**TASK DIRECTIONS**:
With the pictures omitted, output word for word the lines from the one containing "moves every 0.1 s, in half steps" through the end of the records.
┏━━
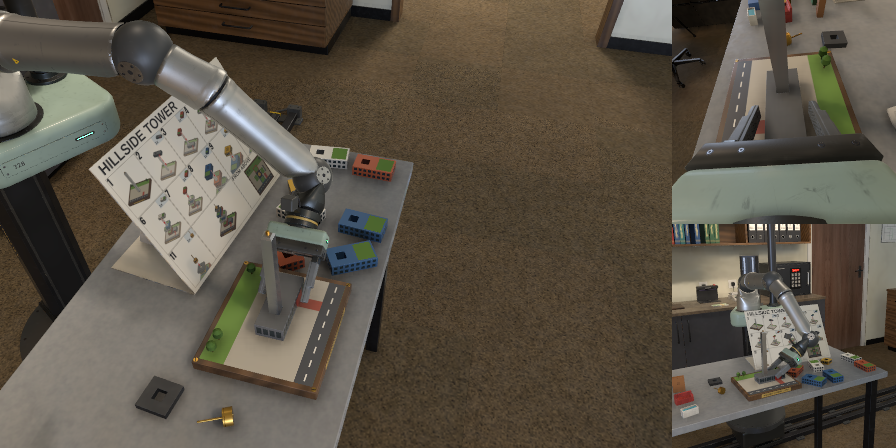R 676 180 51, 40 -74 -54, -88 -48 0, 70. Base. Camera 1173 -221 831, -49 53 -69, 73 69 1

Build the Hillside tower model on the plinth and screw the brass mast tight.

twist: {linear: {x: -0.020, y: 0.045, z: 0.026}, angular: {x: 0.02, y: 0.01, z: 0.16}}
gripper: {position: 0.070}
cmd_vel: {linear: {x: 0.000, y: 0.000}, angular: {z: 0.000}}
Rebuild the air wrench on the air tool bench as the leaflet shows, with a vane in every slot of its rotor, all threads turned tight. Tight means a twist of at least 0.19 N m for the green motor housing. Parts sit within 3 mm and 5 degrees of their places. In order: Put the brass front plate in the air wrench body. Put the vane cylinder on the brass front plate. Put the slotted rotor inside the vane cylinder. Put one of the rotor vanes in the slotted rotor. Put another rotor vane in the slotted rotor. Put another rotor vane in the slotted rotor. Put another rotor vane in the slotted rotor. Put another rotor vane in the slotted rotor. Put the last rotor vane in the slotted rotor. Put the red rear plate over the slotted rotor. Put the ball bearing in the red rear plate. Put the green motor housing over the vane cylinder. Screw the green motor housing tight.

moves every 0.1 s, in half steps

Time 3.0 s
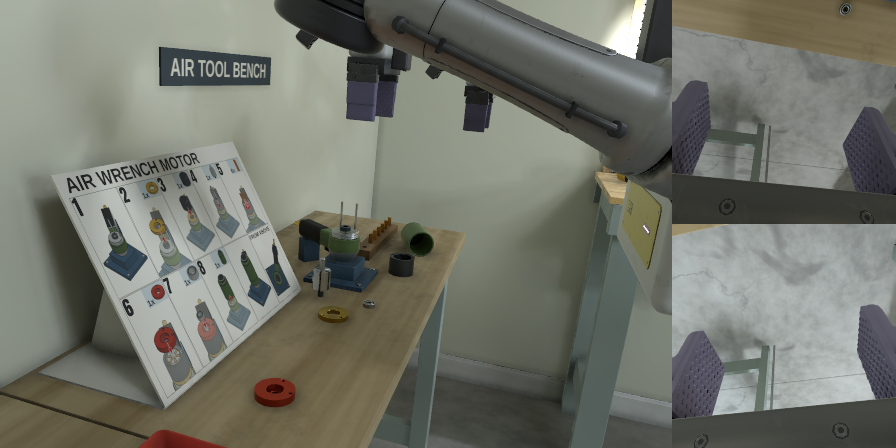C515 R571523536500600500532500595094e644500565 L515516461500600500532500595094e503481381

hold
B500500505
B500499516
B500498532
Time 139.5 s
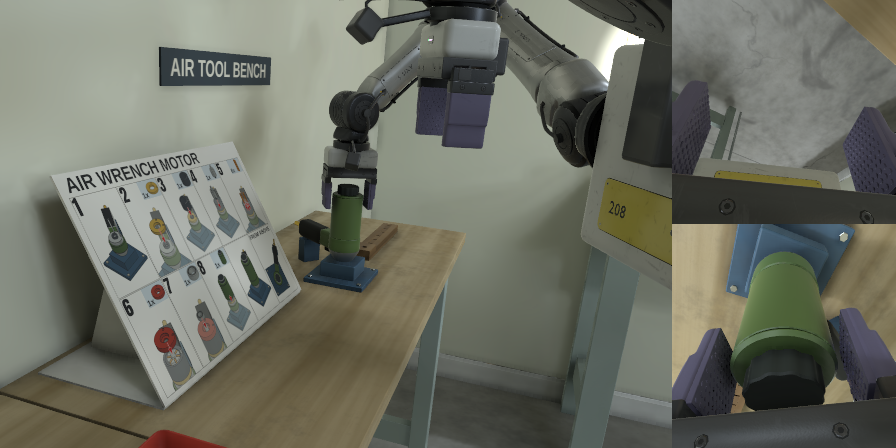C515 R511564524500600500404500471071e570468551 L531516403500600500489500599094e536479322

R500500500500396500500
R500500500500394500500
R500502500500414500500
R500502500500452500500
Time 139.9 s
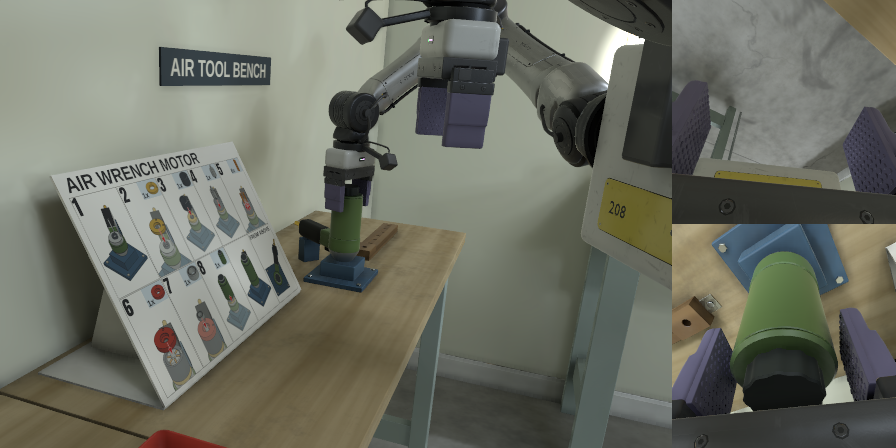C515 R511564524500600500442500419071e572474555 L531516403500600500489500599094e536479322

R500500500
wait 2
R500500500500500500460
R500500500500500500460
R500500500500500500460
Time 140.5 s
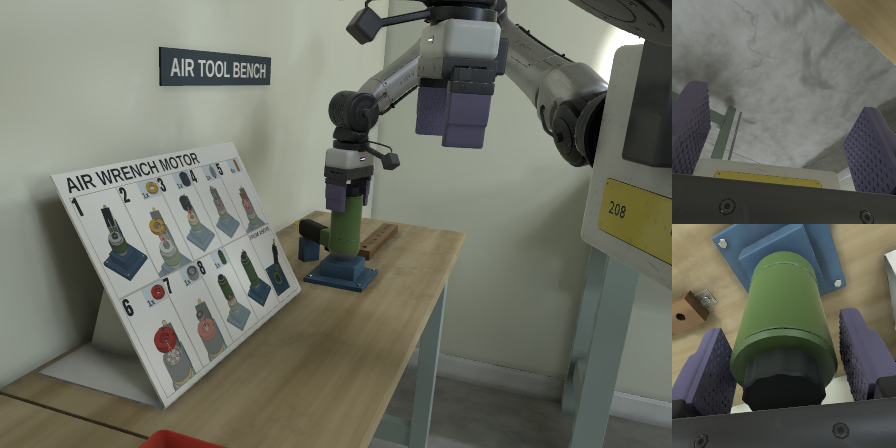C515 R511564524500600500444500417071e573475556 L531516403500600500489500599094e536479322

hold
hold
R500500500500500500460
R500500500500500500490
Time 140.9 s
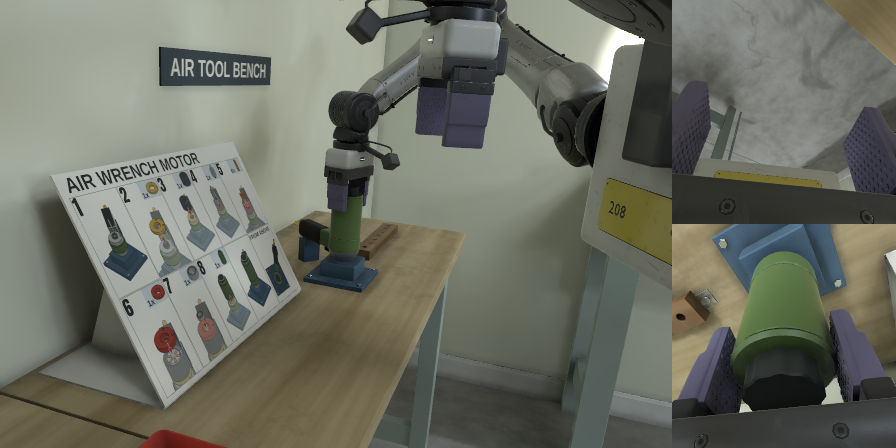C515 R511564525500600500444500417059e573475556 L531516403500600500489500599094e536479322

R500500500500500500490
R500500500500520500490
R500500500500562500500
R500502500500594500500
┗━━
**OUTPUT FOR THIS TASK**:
moves every 0.1 s, in half steps

Time 3.0 s
C515 R571523536500600500532500595094e644500565 L515516461500600500532500595094e503481381

hold
B500500505
B500499516
B500498532
Time 139.5 s
C515 R511564524500600500404500471071e570468551 L531516403500600500489500599094e536479322

R500500500500396500500
R500500500500394500500
R500502500500414500500
R500502500500452500500
Time 139.9 s
C515 R511564524500600500442500419071e572474555 L531516403500600500489500599094e536479322

R500500500
wait 2
R500500500500500500460
R500500500500500500460
R500500500500500500460
Time 140.5 s
C515 R511564524500600500444500417071e573475556 L531516403500600500489500599094e536479322

hold
hold
R500500500500500500460
R500500500500500500490
Time 140.9 s
C515 R511564525500600500444500417059e573475556 L531516403500600500489500599094e536479322

R500500500500500500490
R500500500500520500490
R500500500500562500500
R500502500500594500500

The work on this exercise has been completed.